Talking to Kids About Sex and Porn (You're Doing it Wrong)

 The words Let's Talk Sex on a chalkboardModern parents have a lot to talk about with their kids when it comes to sex, porn, and relationships. Here's how to do that in a healthy, positive way.

I want to start off with a statistic I've observed in my work as a sex addiction therapist: only about 1 out of every 10 guys I talk to ever got “the talk” when they were growing up. Out of that small sampling, it's an even smaller group yet who ever heard anything about intimacy, feeling, or emotion when it comes to sex.

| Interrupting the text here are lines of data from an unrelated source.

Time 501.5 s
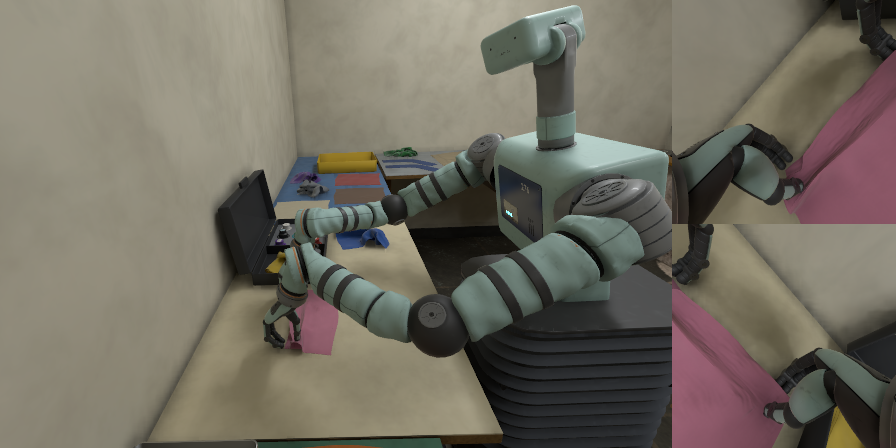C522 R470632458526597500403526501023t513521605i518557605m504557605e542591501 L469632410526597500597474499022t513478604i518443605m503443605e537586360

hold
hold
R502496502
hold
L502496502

While the awkward dad uncomfortably explaining the birds and bees to his son might make for a funny trope in movies, it isn't an acceptable approach to talking to your kids about sex. The mechanics are only a small part of the sexual experience, and if that's all they get out of a conversation, it might lead to confusion when they try to face down the huge emotions that come along with it.

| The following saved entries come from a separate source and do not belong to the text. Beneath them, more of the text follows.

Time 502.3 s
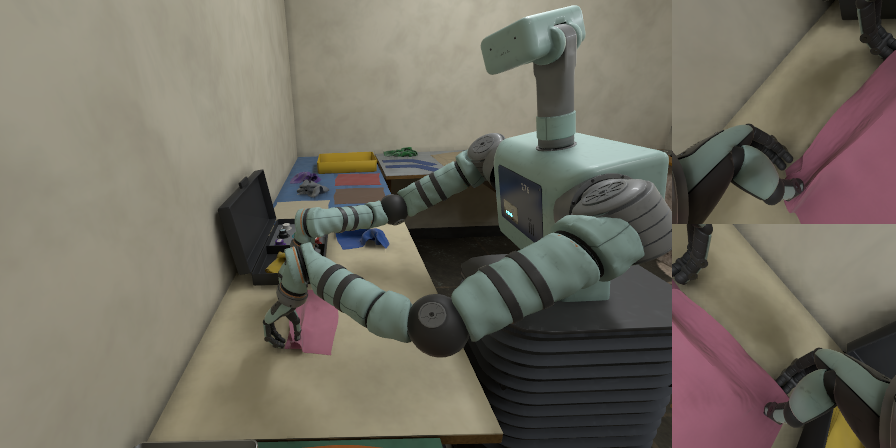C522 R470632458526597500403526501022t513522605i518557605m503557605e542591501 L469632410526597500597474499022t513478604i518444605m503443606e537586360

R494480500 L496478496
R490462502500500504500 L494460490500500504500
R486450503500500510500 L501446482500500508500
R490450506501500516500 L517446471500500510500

We have to do a better job of preparing our kids for what they're going to experience, and the instant, free access to streaming porn has only made this need more urgent than ever.

If You Don't Talk to Your Children, They'll Form Their Own Conclusions

The men I talk to in my work as a sex addiction therapist all have one thing in common. For them, sex is about an orgasm - and that's all. It has no other real value for them, and that fact leads to trouble in their personal relationships.

This is the kind of thinking that comes about when there isn't any guidance to steer them in another direction. They come to us so that we can help them redefine sexuality at this late stage in the game. What would have been ideal is if they'd had some preparation when they were still younger?

When kids don't have a trusted person in their lives to tell them about sex, to make themselves available to answer all the questions they have, they are simply left to draw their own conclusions – or worse yet, conclusions are formed for them by friends or peers who also don't have it right.

The men I work with as a sex addiction therapist were done a disservice. They were harmed by the lack of a healthy attitude about sex and intimacy. They didn't have anyone modeling strong relationships for them which showed things like mutual respect, partnership, or love. Instead, they were left to figure things out largely on their own, and they invariably came to the wrong conclusions.

Kids deserve better than this.

The “Sex Talk” Isn't a One-Time Event

There's another way in which pop culture has harmed our understanding of sexuality: in books and movies, the talk is seen as a one-time thing. Parents sit their children down, they get the speech over with (always a speech, never a conversation), and they never have to do it again.

This is wrong.

Sexuality is something a person discovers over the course of their life. It's a topic to be revisited at different key points, and new subject matter should be introduced as a child is emotionally ready to handle the conversations.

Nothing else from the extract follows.